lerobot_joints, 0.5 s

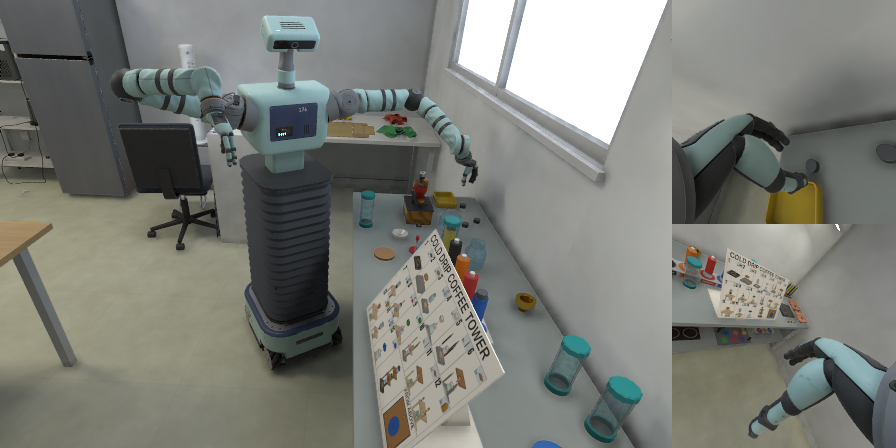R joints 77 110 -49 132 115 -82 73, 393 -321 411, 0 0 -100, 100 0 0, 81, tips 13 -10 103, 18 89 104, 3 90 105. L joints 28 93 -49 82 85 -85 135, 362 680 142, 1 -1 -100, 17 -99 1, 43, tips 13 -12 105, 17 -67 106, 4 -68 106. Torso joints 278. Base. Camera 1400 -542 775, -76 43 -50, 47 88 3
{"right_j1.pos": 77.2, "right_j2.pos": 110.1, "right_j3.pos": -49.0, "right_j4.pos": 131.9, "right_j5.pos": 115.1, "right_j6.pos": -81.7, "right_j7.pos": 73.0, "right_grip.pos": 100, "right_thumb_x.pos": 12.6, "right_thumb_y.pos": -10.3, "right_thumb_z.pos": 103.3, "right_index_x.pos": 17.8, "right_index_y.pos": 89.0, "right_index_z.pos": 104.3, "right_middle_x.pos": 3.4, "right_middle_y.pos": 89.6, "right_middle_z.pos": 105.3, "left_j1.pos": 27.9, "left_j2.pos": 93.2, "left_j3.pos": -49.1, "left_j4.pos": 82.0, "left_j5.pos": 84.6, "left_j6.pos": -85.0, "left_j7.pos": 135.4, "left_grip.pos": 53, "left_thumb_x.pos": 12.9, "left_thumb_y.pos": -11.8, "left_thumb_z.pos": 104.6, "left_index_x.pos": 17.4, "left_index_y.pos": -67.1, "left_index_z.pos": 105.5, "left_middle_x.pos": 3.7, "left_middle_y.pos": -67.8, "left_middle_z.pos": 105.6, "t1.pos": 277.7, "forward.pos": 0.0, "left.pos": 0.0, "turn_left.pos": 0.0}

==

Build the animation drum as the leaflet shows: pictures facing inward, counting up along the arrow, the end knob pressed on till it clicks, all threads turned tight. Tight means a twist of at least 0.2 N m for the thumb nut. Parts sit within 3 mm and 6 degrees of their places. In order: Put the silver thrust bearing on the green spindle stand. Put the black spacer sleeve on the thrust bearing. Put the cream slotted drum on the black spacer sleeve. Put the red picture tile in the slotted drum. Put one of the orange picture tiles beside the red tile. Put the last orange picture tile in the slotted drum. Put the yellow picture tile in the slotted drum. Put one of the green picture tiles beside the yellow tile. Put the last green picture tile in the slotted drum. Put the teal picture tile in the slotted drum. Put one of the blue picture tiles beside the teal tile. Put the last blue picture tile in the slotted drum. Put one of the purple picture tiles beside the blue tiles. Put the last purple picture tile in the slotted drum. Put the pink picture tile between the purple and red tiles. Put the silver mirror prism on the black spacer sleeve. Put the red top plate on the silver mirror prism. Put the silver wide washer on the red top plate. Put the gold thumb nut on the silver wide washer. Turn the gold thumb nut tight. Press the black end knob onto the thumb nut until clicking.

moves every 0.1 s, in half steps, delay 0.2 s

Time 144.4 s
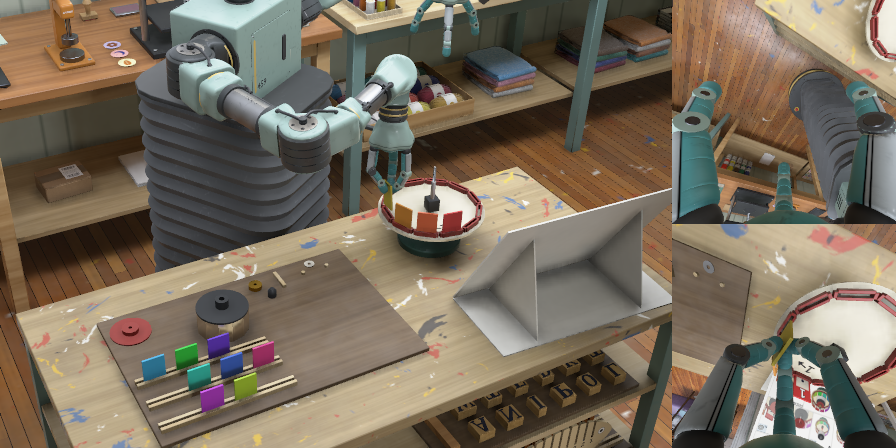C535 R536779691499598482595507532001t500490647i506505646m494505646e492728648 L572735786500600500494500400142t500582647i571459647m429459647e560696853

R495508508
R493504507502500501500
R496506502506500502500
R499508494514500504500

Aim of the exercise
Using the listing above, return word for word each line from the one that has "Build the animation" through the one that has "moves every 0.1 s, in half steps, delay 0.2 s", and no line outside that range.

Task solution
Build the animation drum as the leaflet shows: pictures facing inward, counting up along the arrow, the end knob pressed on till it clicks, all threads turned tight. Tight means a twist of at least 0.2 N m for the thumb nut. Parts sit within 3 mm and 6 degrees of their places. In order: Put the silver thrust bearing on the green spindle stand. Put the black spacer sleeve on the thrust bearing. Put the cream slotted drum on the black spacer sleeve. Put the red picture tile in the slotted drum. Put one of the orange picture tiles beside the red tile. Put the last orange picture tile in the slotted drum. Put the yellow picture tile in the slotted drum. Put one of the green picture tiles beside the yellow tile. Put the last green picture tile in the slotted drum. Put the teal picture tile in the slotted drum. Put one of the blue picture tiles beside the teal tile. Put the last blue picture tile in the slotted drum. Put one of the purple picture tiles beside the blue tiles. Put the last purple picture tile in the slotted drum. Put the pink picture tile between the purple and red tiles. Put the silver mirror prism on the black spacer sleeve. Put the red top plate on the silver mirror prism. Put the silver wide washer on the red top plate. Put the gold thumb nut on the silver wide washer. Turn the gold thumb nut tight. Press the black end knob onto the thumb nut until clicking.

moves every 0.1 s, in half steps, delay 0.2 s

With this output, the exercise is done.